İslam İnkılabı Rehberi, hocaların görev ve sorumluluklarının beyanıyla ilgili açıklamalarının devamında; üniversite öğretim üyeleri ve hocaların üniversite dışında ve toplum içindeki sorumluluklarını da açıklayarak, hocalardan bazılarının konuşmalarındaki sözlerine temasla, asıl önemli olan hususun bu gibi görüş ve fikirlerin karar verici merkezlerin kulağına ulaştırılması ve alınacak kararlarda etkili olması olduğunu söyledi.
Ayetullah Hamenei ülke bazında sonuç alınamayan girişimlere temasla, “Direniş ekonomisini herkes teyit etmektedir ve onunla alakadar olarak komisyon ve ortak komite kurulmaktadır. Ama işte bir ilerleme sağlanamıyor. Bu ise bilimsel bir düğümün var olduğunu gösteriyor ve bu düğümün açılması ise siz hocaların üzerine düşmekte” dedi.

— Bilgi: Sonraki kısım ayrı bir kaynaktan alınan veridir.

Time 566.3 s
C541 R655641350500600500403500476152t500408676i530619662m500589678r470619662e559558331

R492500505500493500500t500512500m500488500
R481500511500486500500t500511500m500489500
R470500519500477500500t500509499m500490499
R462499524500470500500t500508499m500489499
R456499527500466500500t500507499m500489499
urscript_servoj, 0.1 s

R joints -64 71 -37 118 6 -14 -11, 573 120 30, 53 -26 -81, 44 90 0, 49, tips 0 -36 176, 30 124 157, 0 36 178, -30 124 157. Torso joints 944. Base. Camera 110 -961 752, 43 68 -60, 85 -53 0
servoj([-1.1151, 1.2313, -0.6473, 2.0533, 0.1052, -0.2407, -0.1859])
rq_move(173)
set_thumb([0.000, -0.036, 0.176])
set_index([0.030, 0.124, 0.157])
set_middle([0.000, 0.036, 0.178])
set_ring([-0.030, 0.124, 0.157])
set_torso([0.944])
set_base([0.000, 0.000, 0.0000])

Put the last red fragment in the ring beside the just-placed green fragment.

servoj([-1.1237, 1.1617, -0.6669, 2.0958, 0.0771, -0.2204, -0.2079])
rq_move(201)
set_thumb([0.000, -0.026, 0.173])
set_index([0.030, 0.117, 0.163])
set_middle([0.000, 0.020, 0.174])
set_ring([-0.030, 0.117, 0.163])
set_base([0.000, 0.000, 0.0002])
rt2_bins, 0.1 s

Şimdiki ve daha önceki hükümet döneminde istihdam ve yeni iş alanlarının oluşturulması yönündeki girişimlerin sonuç vermemesi, 44. maddenin icrasında önemli bir ilerlemenin kaydedilmemesi, ülkedeki çok büyük nakitliğin niçin üretim ve kalkınma yönünde olmadığı nedenlerinin bulunması, bankacılık sistemindeki sorunlar ve sosyal adaletin tahakkuku yönündeki çabaların yeterli olmaması gibi başlıklar İslam İnkılabı Rehberi Ayetullah Hamenei’nin üniversite hocalarını göreve davet ettiği diğer hususlardandı.

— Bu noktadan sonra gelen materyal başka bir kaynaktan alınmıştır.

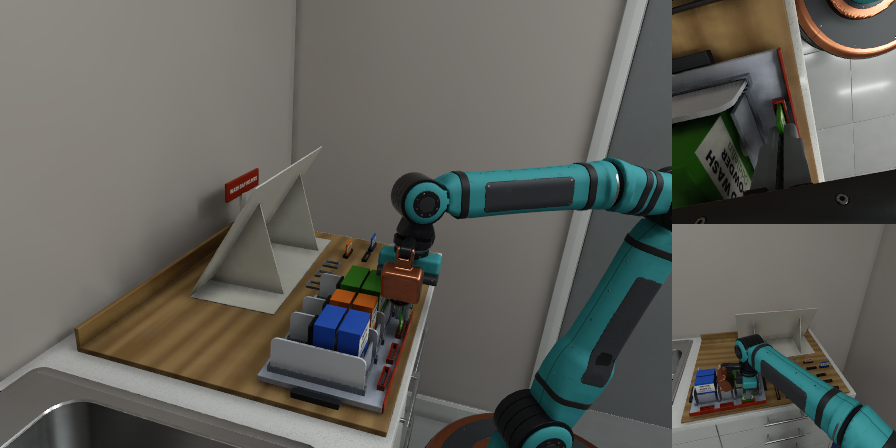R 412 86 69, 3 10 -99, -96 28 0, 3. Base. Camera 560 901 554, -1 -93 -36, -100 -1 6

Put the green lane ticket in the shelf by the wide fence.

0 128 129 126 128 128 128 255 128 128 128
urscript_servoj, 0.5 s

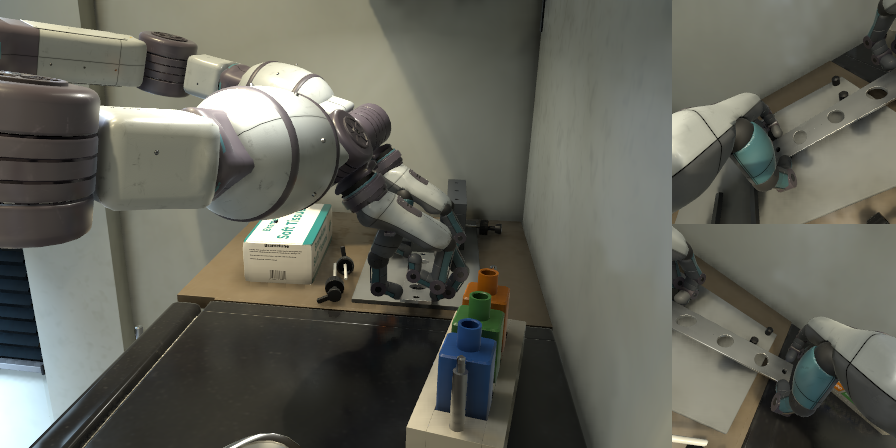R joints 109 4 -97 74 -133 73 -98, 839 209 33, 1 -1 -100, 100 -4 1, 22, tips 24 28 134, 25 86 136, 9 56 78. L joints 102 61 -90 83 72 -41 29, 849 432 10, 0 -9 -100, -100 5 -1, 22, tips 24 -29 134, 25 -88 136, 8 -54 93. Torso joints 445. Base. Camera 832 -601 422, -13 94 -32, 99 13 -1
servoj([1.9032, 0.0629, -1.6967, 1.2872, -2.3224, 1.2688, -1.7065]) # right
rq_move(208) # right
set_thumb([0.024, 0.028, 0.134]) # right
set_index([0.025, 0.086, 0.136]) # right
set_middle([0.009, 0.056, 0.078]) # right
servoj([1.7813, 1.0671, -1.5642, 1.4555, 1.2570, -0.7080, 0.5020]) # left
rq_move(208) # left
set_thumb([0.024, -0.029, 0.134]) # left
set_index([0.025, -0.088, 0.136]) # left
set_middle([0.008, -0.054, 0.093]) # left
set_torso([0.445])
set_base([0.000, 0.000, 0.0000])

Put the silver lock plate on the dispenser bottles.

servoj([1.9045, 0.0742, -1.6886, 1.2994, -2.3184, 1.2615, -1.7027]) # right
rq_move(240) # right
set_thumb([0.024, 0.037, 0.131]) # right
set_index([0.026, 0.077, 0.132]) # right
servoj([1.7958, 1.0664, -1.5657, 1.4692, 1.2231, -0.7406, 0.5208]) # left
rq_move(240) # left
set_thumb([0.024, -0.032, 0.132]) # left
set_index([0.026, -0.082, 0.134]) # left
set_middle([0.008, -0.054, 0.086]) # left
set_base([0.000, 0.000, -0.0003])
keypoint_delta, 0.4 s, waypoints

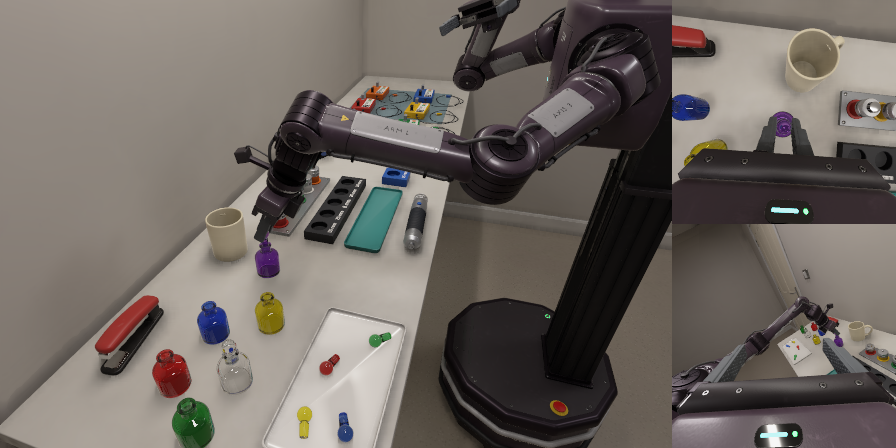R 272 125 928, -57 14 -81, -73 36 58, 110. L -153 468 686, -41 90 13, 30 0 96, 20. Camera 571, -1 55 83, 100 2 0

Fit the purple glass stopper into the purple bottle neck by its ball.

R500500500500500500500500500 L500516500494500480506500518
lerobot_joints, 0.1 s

Üniversite hocalarından ülke müdürlerine yardımcı olmalarını isteyen Ayetullah Hamenei, ülkenin makro yönetiminin düşmanlarca virüse yakalanmasının tüm işleri sekteye uğratabilir. Böyle bir sorunu önceden engellemek için de üniversitelerin ve akademisyenlerin kapasitesinden yararlanmak gerektiğini bildirdi.
Ayetullah Hamenei konuşmasının bir başka bölümünde ise 2030 belgesinin muhtelif boyutları hakkında sohbet eden akademisyenlerden birine teşekkür ederek, bu meselenin çok önemli ve kritik olduğunu, birilerinin UNESCO gibi BM’nin bazı kuruluşlarının vitrinin arkasında tüm dünya halkları için bir dizi fikri, bilimsel, kültürel ve pratik manzume hazırlamakla meşgul olduklarını ve tüm dünyayı kendi istedikleri şekilde dizayn etmeye çalıştıklarını söyledi.

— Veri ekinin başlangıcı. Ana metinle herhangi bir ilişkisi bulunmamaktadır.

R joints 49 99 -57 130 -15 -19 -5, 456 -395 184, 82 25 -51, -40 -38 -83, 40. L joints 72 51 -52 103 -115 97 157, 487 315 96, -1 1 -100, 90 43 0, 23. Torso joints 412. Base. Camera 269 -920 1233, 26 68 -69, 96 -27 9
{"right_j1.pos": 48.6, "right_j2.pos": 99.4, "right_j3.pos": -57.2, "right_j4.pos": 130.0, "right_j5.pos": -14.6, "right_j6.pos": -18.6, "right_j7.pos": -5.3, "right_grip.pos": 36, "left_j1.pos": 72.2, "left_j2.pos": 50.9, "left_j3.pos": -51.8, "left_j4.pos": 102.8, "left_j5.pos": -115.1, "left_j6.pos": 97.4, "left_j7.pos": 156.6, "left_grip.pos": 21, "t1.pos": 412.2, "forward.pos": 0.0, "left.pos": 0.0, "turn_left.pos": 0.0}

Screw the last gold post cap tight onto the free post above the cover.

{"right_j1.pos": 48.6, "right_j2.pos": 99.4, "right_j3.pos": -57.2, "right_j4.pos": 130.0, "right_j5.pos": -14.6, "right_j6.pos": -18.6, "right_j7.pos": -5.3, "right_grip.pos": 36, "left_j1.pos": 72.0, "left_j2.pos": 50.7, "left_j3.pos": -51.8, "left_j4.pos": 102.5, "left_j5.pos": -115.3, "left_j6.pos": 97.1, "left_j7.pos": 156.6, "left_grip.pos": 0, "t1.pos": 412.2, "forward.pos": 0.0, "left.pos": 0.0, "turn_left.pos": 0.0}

Ayetullah Hamenei şöyle dedi: 2030 belgesi, dünya sultacı güçlerinin yanlış ve arızalı bir hareketle tüm dünya halklarını kontrol altına almaya çalıştıkları BM teşkilatının “memba belge”sinin yani kalıcı kalkınma belgesinin bir parçasıdır. Ama acaba onlar hangi hakla başka halkların inanç, gelenek ve kültürü hakkında böyle bir karar alma yetkisine sahipler? Bazılarının bu belgelerin bağlayıcılığının bulunmadığını söylemesi ise meseleye basit yaklaşımın sonucudur. Çünkü bu belgenin tüm bölümleri bağlayıcıdır ve icra edilmemesi durumunda onların tepkisine neden olabilir.
İslam İnkılabı Rehberi “Aslında bu belgeleri kabul etmemizin ve batılıların bize model belirlemelerinin nasıl bir zarureti olabilir?” sorusuyla tamamladı ve bu hususta şöyle dedi: “Yıllardır İslami-İrani kalkınma modeli meselesini gündeme getirmiş bulunuyoruz ve bu model akademisyenler tarafından hazırlanmalı ve batılıların ülkeye model gösterme yolu kapatılmalıdır. Halk bu iftihar dolu yolu takip edecek ve Allah’ın yardımıyla kesinlikle nihai zaferi elde edecektir.”